Put on your wetsuit and hop in the water for a good swim warm-up 15-20 minutes before your start time. Use safety pins to secure timing chip around your ankle to it does not come off when removing wetsuit.
What is a good first race?
The amount of training you will need depends on your current fitness level and your triathlon goals. You can expect to train between 5 and 15 hours per week for sprint races.
What are the typical race distances?
- Sprint – Varies per the race, usually about a 400-700 yd swim, a 12-17 mile bike, and a 2-4 mile run
- Olympic – 1.5k (.93 mile) swim, 40k (24.8 mile) bike, 10k (6.2 mile) run
- International – Similar to an Olympic distance, but can vary a little, swim is sometimes longer
- ½ Ironman – 1.2 mile swim, 56 mile bike, 13.1 mile run
- Ironman – 2.4 mile swim, 112 mile bike, 26.2mile run
What is a good starting distance?
Starting off with a sprint is recommended depending on your current fitness level and background.
How do I get started training / what is the best way to train?
Depending on your current level of fitness, it can take 2-3 months before you are able to complete your first sprint tri. It also depends if you are there to simply finish, or if you are competing for a podium spot. I suggest having fun during your first race, and focus on being more competitive during later races.
Sample training plan: 12 week sprint beginner plan <– still needs to be updated
What gear do I need? See this list
How do I setup my transition area when I get to the race?
Your “spot” is to the right of your bike tire that is touching the ground. Many people lay a small towel down with their gear in the order it will be needed (swim, bike, run).
Do I bring food, drink, or other nutrition to the race?
For sprints you typically don’t need any nutrition during the race other than water (and I know some people that don’t even bring a water bottle on the bike in sprints). If you are just starting out, you can bring 1 Gel and a water bottle with electrolytes which should get you through the race.
Beginner sprint training plan – 10 weeks (coming soon)
Olympic training plan – 12 weeks (coming soon)
Half Ironman training plan – 18 weeks (coming soon)

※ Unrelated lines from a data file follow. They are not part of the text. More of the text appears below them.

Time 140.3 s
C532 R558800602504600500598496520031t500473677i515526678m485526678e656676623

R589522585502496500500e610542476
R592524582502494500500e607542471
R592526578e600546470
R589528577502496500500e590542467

- What are the different divisions in a triathlon – Triathlons are usually separated into different divisions for awards. Most commonly there are pro/elite categories and age group categories. The age group categories separate men and women into different groups. Each gender group is then separated by their age. Age groups are usually in 5 year sections. For example, womens ages 19-24, 25-29, 30-34, 35-39, 40-45 … mens ages 19-24, 25-29, 30-34, 35-39, 40-45. Awards are often given to the top finishers overall for each gender and for the top 3-6 finishers in each age group division.